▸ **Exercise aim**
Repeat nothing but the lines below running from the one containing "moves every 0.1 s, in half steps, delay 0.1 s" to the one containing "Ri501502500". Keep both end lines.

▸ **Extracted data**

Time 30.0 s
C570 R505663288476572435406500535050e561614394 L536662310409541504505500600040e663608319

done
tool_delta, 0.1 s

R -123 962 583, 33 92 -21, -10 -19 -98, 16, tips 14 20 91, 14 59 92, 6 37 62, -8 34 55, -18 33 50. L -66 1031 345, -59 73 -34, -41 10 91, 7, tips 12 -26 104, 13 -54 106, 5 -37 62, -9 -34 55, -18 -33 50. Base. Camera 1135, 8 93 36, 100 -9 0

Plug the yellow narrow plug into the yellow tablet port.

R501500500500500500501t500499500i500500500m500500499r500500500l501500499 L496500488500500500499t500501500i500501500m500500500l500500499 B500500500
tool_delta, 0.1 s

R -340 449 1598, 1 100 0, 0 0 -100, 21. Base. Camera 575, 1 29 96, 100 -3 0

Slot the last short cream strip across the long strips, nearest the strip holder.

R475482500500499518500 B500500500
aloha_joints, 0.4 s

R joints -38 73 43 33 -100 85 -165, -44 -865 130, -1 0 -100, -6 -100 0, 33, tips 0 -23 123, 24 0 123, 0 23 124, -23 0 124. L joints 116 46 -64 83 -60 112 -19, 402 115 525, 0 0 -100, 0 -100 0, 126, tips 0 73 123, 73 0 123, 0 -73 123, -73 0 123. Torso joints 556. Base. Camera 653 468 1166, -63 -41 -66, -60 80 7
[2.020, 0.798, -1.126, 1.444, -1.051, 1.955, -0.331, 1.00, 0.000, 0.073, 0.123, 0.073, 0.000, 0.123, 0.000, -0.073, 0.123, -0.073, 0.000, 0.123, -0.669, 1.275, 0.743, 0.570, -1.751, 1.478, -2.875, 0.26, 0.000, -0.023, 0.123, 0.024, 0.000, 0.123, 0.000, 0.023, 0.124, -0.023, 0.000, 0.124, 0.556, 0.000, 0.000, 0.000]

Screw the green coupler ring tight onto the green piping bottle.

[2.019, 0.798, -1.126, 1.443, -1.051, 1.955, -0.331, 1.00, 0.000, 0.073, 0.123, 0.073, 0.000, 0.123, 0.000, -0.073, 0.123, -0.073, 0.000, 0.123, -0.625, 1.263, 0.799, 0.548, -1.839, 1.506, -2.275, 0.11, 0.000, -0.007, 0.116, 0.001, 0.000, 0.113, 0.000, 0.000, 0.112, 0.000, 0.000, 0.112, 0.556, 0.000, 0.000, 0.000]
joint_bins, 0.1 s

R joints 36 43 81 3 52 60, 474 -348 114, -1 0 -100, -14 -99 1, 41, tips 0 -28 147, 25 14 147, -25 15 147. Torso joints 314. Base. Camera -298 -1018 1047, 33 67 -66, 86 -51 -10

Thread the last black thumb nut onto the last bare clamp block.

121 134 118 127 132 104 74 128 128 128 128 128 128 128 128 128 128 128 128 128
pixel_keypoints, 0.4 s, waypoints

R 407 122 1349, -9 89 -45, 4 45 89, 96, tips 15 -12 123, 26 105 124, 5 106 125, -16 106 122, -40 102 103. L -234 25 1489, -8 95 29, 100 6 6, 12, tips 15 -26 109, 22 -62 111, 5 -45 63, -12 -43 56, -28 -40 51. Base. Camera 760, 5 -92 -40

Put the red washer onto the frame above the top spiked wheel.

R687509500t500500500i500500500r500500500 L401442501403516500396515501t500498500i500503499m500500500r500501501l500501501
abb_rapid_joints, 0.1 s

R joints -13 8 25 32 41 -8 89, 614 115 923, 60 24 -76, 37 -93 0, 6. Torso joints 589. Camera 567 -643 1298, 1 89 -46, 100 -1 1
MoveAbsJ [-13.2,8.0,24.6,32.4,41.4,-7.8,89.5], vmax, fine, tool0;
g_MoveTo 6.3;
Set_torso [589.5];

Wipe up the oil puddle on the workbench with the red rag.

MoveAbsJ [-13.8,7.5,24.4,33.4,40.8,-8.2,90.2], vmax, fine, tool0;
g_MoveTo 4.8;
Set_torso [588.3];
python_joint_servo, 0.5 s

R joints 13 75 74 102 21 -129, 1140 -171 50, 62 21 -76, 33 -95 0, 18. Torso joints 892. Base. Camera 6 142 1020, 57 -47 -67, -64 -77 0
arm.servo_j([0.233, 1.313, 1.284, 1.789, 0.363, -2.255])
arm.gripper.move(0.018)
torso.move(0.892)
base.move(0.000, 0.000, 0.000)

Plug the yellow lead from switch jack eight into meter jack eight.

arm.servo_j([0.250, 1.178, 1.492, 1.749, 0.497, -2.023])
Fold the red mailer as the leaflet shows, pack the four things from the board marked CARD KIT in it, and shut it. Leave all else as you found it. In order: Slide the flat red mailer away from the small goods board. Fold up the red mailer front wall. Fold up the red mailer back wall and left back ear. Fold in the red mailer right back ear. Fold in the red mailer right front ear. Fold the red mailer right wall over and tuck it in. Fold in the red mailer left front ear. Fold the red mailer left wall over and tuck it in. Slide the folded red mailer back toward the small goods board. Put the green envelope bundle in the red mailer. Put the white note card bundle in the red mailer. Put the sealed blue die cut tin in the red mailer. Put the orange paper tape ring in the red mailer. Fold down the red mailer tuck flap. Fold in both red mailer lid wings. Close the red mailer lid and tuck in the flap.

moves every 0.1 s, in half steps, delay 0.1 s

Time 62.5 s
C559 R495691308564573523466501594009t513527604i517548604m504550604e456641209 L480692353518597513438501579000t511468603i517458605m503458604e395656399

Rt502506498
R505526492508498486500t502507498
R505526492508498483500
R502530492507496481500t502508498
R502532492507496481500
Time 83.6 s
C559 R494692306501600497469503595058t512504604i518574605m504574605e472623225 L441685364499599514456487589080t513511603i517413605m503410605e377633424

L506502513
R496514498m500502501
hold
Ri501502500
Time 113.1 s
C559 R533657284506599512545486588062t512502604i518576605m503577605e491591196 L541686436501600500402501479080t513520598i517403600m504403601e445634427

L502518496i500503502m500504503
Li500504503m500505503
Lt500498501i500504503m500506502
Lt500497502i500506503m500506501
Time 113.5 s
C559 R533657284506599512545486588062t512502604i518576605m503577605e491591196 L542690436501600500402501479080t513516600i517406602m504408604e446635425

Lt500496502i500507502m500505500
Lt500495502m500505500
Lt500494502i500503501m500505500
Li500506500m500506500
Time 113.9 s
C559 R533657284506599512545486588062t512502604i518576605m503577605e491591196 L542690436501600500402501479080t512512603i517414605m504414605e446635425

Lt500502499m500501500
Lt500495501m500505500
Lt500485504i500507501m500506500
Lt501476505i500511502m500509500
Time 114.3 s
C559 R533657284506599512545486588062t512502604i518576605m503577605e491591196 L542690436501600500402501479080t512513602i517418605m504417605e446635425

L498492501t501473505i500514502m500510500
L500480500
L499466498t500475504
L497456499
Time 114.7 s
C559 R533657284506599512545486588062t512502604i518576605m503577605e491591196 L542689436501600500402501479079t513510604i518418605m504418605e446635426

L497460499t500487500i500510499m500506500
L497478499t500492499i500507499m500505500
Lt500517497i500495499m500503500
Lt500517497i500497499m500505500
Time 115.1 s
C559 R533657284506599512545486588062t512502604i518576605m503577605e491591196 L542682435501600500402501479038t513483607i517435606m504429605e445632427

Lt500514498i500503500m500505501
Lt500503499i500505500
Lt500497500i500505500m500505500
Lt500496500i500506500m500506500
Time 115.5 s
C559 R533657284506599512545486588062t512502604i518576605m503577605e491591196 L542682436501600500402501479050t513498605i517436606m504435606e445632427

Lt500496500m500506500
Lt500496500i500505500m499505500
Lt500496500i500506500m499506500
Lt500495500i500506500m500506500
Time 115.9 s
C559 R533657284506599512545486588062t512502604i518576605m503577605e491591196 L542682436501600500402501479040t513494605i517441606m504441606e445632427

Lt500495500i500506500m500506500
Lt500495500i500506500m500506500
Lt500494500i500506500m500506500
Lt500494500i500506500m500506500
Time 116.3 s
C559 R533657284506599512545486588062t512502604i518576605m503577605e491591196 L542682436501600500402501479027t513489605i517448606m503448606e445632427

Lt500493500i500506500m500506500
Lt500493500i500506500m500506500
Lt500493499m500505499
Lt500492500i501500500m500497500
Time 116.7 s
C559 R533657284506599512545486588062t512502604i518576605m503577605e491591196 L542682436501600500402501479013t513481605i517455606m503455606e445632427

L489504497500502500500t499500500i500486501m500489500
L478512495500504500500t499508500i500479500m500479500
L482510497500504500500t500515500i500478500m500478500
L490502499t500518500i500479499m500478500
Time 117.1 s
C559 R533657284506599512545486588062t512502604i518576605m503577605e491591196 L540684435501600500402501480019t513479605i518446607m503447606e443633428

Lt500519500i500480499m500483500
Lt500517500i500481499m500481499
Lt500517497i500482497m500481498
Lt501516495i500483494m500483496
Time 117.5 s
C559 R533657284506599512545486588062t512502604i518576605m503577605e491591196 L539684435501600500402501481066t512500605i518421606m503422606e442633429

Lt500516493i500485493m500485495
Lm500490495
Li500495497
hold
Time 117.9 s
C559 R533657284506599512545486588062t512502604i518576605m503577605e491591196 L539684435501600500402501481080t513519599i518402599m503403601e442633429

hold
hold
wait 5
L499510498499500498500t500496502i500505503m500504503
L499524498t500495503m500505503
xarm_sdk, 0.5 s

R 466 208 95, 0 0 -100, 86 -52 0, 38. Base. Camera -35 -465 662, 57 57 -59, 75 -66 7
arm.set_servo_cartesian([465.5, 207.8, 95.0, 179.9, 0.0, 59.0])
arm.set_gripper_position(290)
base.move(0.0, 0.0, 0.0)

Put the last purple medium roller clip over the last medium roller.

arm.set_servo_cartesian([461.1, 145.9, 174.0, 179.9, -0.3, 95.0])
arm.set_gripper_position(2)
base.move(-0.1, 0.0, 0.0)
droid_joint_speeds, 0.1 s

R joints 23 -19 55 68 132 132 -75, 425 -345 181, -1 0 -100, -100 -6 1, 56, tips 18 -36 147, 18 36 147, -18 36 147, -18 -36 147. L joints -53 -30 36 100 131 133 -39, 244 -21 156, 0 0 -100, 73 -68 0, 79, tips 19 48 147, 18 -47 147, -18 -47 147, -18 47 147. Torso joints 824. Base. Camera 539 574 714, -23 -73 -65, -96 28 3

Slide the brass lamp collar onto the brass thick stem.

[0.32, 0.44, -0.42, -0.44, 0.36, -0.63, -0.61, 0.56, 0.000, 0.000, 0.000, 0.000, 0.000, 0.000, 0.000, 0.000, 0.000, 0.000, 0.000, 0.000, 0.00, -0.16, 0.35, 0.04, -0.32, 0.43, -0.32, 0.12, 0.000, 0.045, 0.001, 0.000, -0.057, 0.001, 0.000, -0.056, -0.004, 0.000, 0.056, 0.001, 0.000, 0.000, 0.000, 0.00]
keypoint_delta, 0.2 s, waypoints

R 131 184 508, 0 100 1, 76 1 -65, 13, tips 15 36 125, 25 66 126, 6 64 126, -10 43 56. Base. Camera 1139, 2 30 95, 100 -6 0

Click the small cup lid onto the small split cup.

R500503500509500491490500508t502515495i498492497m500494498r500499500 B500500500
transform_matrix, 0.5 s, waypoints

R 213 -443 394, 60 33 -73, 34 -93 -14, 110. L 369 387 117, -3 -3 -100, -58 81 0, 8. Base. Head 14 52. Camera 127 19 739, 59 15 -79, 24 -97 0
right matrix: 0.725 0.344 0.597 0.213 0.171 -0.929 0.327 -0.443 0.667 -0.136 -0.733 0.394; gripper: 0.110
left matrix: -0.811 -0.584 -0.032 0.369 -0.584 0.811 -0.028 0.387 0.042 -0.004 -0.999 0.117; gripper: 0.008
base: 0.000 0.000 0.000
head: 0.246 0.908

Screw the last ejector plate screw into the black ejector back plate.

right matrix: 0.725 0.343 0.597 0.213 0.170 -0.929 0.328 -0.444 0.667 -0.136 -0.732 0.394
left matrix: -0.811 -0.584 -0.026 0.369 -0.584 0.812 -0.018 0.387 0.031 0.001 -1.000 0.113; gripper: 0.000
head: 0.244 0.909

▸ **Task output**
moves every 0.1 s, in half steps, delay 0.1 s

Time 62.5 s
C559 R495691308564573523466501594009t513527604i517548604m504550604e456641209 L480692353518597513438501579000t511468603i517458605m503458604e395656399

Rt502506498
R505526492508498486500t502507498
R505526492508498483500
R502530492507496481500t502508498
R502532492507496481500
Time 83.6 s
C559 R494692306501600497469503595058t512504604i518574605m504574605e472623225 L441685364499599514456487589080t513511603i517413605m503410605e377633424

L506502513
R496514498m500502501
hold
Ri501502500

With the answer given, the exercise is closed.